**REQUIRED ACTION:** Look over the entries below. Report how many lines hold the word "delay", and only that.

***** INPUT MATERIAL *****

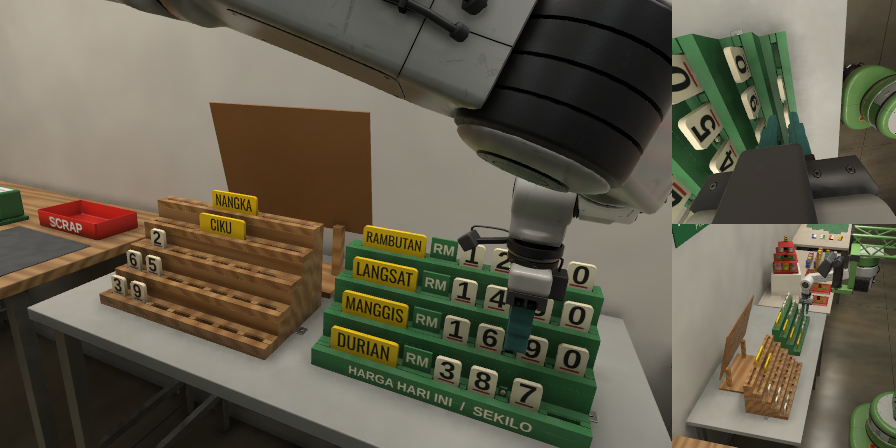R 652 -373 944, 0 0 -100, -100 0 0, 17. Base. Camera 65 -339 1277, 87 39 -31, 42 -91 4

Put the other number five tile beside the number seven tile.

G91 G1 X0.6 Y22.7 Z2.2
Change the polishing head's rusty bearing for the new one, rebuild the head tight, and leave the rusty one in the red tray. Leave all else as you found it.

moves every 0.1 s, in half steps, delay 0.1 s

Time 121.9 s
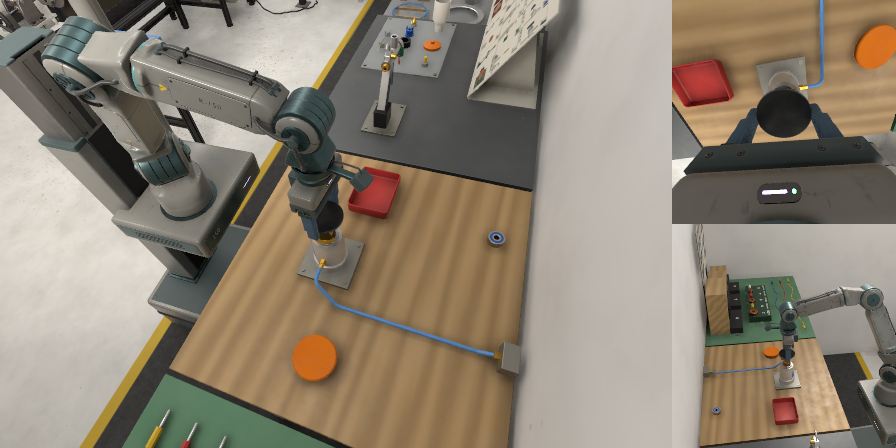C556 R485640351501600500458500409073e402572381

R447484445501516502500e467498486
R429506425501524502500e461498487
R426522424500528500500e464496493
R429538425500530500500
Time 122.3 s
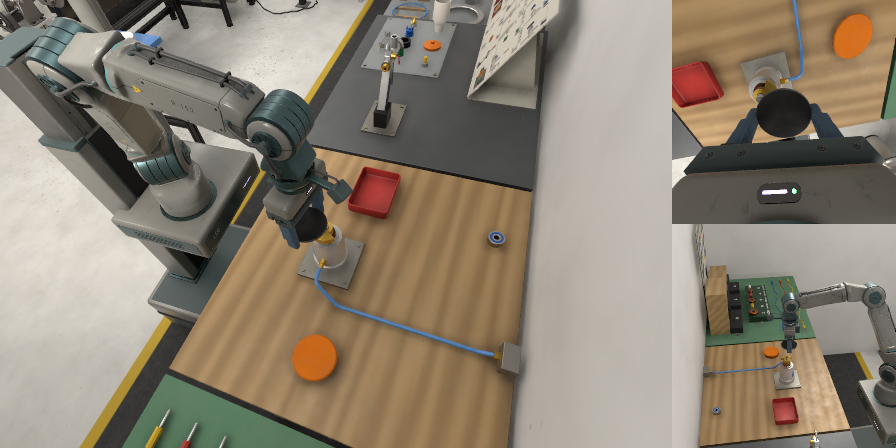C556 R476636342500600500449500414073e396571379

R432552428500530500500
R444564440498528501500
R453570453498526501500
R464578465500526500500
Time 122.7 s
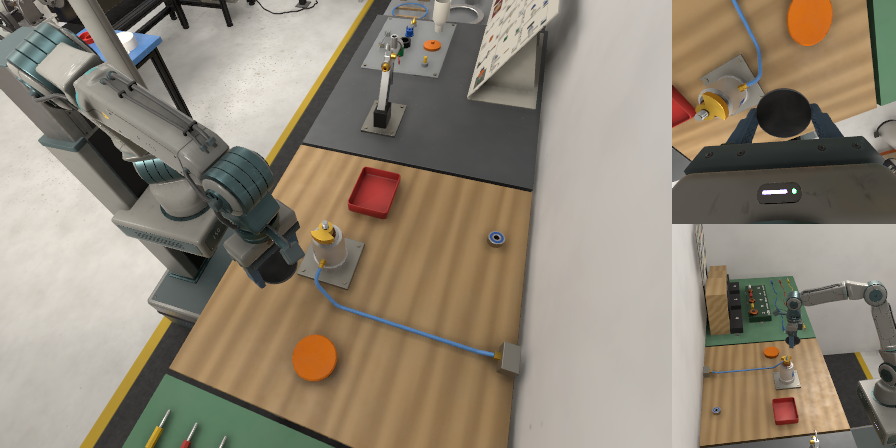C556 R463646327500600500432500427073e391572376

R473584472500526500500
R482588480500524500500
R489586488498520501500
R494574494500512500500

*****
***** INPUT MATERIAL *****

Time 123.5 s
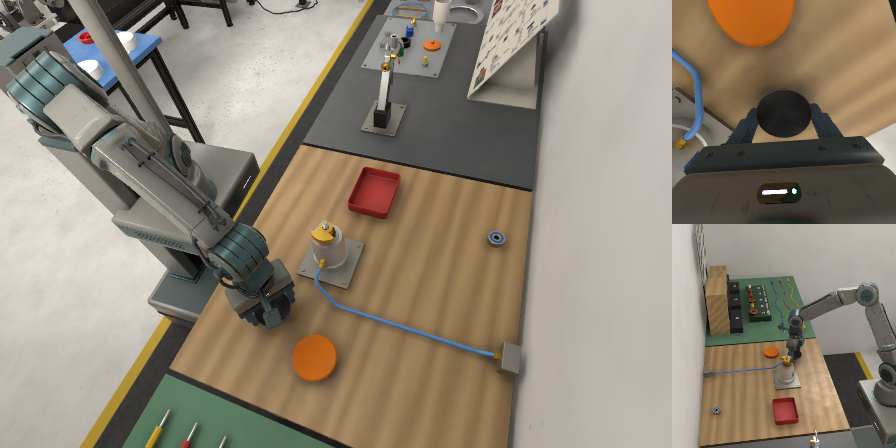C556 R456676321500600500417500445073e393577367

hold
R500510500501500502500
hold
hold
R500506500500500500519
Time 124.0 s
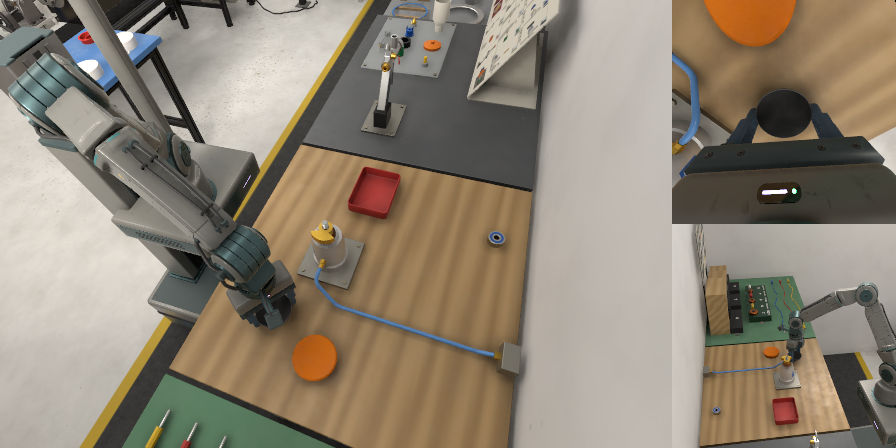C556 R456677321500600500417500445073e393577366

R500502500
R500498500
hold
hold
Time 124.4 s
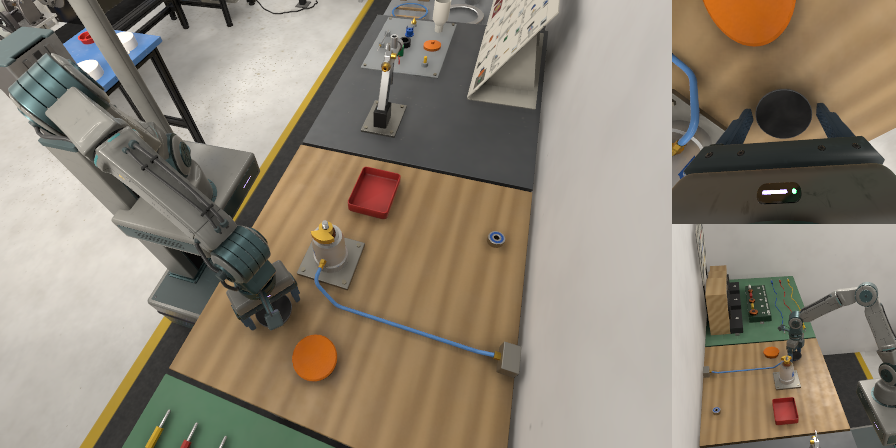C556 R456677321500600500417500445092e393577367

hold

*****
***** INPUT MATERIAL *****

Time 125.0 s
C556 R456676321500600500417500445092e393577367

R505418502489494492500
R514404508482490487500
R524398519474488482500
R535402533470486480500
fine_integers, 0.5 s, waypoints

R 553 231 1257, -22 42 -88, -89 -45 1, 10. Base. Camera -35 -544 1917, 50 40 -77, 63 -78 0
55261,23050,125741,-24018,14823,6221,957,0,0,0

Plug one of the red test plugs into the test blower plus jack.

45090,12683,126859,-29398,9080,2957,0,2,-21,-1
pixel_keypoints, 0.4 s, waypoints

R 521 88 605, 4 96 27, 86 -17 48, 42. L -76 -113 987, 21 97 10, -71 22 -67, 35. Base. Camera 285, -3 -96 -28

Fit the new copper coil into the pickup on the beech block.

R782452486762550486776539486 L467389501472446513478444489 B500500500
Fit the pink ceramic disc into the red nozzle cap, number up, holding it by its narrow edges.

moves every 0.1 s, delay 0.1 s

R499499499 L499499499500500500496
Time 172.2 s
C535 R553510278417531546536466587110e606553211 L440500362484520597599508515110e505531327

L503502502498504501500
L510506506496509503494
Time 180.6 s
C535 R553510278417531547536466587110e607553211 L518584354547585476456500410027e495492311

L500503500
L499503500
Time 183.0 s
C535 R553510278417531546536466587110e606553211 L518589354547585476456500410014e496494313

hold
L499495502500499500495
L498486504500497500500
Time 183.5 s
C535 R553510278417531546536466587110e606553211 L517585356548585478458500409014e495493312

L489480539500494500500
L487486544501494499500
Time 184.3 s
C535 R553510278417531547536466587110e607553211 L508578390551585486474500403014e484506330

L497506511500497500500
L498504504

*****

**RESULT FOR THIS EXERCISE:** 2